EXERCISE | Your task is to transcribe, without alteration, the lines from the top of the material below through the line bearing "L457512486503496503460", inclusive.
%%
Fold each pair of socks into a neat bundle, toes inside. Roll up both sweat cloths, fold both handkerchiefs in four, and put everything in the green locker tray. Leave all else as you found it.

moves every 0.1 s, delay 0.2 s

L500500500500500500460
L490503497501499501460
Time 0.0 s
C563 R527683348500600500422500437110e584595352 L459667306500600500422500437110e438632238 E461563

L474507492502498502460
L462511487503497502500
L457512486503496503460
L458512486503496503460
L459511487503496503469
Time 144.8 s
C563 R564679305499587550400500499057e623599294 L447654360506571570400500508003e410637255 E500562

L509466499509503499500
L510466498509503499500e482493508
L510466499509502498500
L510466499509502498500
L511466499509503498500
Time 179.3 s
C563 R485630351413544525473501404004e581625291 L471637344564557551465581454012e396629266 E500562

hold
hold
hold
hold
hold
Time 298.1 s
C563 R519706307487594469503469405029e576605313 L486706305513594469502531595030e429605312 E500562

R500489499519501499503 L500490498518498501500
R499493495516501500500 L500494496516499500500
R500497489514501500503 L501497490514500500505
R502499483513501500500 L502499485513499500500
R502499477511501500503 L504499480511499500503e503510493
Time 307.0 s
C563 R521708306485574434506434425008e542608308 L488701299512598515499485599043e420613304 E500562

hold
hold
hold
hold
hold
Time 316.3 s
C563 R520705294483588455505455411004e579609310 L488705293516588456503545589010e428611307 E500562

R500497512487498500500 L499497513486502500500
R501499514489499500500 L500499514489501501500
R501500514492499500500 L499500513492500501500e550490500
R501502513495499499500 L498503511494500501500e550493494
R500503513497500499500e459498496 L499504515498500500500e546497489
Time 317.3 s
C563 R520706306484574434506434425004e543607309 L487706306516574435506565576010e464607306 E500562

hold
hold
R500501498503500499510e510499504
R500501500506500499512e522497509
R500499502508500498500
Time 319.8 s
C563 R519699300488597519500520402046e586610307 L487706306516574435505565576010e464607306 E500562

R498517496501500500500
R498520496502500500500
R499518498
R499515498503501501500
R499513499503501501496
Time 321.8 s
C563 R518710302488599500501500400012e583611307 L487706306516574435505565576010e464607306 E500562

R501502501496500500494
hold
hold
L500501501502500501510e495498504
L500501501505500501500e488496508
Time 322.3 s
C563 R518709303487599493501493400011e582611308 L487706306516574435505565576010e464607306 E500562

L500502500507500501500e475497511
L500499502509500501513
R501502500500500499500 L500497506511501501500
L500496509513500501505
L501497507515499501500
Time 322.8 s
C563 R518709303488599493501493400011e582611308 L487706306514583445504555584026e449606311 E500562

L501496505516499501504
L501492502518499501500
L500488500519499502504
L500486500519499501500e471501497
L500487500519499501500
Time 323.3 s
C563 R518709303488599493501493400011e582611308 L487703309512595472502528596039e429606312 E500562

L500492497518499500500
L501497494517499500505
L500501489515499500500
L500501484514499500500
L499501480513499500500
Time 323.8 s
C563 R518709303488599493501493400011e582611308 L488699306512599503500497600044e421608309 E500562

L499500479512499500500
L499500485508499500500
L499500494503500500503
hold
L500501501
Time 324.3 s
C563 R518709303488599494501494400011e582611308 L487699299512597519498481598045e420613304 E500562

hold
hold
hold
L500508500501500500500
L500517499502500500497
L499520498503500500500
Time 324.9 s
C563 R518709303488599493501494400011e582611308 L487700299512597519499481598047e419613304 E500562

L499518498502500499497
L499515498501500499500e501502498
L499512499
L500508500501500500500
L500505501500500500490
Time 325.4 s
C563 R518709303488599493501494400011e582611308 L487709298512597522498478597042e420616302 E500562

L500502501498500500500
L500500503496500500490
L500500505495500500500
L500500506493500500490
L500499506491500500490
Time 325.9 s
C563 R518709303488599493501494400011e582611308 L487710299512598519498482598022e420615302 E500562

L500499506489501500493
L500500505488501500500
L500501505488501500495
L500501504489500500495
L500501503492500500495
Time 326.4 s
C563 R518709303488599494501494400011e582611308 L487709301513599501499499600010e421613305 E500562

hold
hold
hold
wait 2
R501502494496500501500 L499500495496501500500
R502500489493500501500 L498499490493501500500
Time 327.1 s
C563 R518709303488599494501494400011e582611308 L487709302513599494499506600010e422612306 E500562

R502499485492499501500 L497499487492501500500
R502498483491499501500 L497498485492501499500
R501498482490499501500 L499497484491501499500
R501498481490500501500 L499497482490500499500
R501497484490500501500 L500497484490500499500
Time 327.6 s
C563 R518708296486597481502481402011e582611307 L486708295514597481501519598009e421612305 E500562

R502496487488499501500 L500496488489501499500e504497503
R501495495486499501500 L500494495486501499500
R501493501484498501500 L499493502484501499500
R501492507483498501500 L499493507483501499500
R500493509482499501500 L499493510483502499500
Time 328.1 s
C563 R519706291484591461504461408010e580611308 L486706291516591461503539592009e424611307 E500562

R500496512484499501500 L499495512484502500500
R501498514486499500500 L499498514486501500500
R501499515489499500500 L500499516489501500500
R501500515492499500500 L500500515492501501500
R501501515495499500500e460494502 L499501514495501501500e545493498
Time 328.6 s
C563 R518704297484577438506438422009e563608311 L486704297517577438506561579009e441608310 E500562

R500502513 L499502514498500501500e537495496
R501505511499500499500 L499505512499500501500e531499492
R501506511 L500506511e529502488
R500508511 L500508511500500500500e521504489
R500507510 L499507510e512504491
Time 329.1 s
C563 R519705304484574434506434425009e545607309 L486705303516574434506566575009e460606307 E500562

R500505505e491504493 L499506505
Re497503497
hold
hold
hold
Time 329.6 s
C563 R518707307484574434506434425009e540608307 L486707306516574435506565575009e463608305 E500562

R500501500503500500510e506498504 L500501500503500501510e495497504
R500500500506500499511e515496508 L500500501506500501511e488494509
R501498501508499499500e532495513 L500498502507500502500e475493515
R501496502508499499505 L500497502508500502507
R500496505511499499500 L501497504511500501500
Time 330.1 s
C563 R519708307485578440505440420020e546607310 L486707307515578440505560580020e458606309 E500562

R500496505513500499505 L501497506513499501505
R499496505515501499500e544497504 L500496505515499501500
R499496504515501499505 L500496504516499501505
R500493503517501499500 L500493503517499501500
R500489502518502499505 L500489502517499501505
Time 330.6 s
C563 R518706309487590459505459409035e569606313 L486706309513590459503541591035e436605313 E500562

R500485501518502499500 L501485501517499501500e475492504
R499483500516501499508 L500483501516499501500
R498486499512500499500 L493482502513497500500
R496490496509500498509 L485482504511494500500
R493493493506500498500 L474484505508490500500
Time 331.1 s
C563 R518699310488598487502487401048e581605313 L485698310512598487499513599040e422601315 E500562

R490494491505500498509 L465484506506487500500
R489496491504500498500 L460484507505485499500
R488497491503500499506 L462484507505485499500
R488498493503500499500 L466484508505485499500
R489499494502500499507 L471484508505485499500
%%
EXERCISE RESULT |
Fold each pair of socks into a neat bundle, toes inside. Roll up both sweat cloths, fold both handkerchiefs in four, and put everything in the green locker tray. Leave all else as you found it.

moves every 0.1 s, delay 0.2 s

L500500500500500500460
L490503497501499501460
Time 0.0 s
C563 R527683348500600500422500437110e584595352 L459667306500600500422500437110e438632238 E461563

L474507492502498502460
L462511487503497502500
L457512486503496503460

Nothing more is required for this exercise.